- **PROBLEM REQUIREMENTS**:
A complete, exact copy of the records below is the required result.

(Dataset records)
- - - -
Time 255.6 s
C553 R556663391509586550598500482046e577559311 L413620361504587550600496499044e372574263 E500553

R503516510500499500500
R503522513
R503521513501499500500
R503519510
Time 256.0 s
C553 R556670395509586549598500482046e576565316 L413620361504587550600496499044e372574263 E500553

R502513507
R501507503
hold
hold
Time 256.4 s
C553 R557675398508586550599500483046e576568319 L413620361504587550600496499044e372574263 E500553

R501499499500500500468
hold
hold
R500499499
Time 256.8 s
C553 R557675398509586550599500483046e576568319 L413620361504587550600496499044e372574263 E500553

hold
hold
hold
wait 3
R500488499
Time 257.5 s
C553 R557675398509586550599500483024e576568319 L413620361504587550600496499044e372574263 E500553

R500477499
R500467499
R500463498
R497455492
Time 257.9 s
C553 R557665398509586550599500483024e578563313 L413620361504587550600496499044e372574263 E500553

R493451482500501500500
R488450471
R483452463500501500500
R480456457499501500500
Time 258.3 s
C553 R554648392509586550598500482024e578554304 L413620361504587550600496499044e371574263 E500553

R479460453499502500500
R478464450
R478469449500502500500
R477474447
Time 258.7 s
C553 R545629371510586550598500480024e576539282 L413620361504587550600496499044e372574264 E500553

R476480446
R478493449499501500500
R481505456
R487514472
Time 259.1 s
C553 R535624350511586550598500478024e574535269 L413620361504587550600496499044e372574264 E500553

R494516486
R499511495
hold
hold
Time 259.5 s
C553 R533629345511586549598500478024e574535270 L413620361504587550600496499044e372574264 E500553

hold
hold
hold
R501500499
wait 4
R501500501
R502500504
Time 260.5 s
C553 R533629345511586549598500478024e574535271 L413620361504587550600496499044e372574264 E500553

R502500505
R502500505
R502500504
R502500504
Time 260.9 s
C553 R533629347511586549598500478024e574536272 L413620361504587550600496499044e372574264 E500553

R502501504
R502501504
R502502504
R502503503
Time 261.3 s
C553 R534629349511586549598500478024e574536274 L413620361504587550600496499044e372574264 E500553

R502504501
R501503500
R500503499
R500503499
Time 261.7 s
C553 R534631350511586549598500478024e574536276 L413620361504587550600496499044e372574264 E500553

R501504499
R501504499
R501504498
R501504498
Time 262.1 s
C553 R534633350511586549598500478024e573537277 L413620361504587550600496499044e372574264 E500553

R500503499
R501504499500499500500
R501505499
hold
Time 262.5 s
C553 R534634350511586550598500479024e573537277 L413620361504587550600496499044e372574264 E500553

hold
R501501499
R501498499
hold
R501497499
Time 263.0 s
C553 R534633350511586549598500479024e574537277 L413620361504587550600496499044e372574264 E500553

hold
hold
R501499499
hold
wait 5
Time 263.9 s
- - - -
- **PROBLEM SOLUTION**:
Time 255.6 s
C553 R556663391509586550598500482046e577559311 L413620361504587550600496499044e372574263 E500553

R503516510500499500500
R503522513
R503521513501499500500
R503519510
Time 256.0 s
C553 R556670395509586549598500482046e576565316 L413620361504587550600496499044e372574263 E500553

R502513507
R501507503
hold
hold
Time 256.4 s
C553 R557675398508586550599500483046e576568319 L413620361504587550600496499044e372574263 E500553

R501499499500500500468
hold
hold
R500499499
Time 256.8 s
C553 R557675398509586550599500483046e576568319 L413620361504587550600496499044e372574263 E500553

hold
hold
hold
wait 3
R500488499
Time 257.5 s
C553 R557675398509586550599500483024e576568319 L413620361504587550600496499044e372574263 E500553

R500477499
R500467499
R500463498
R497455492
Time 257.9 s
C553 R557665398509586550599500483024e578563313 L413620361504587550600496499044e372574263 E500553

R493451482500501500500
R488450471
R483452463500501500500
R480456457499501500500
Time 258.3 s
C553 R554648392509586550598500482024e578554304 L413620361504587550600496499044e371574263 E500553

R479460453499502500500
R478464450
R478469449500502500500
R477474447
Time 258.7 s
C553 R545629371510586550598500480024e576539282 L413620361504587550600496499044e372574264 E500553

R476480446
R478493449499501500500
R481505456
R487514472
Time 259.1 s
C553 R535624350511586550598500478024e574535269 L413620361504587550600496499044e372574264 E500553

R494516486
R499511495
hold
hold
Time 259.5 s
C553 R533629345511586549598500478024e574535270 L413620361504587550600496499044e372574264 E500553

hold
hold
hold
R501500499
wait 4
R501500501
R502500504
Time 260.5 s
C553 R533629345511586549598500478024e574535271 L413620361504587550600496499044e372574264 E500553

R502500505
R502500505
R502500504
R502500504
Time 260.9 s
C553 R533629347511586549598500478024e574536272 L413620361504587550600496499044e372574264 E500553

R502501504
R502501504
R502502504
R502503503
Time 261.3 s
C553 R534629349511586549598500478024e574536274 L413620361504587550600496499044e372574264 E500553

R502504501
R501503500
R500503499
R500503499
Time 261.7 s
C553 R534631350511586549598500478024e574536276 L413620361504587550600496499044e372574264 E500553

R501504499
R501504499
R501504498
R501504498
Time 262.1 s
C553 R534633350511586549598500478024e573537277 L413620361504587550600496499044e372574264 E500553

R500503499
R501504499500499500500
R501505499
hold
Time 262.5 s
C553 R534634350511586550598500479024e573537277 L413620361504587550600496499044e372574264 E500553

hold
R501501499
R501498499
hold
R501497499
Time 263.0 s
C553 R534633350511586549598500479024e574537277 L413620361504587550600496499044e372574264 E500553

hold
hold
R501499499
hold
wait 5
Time 263.9 s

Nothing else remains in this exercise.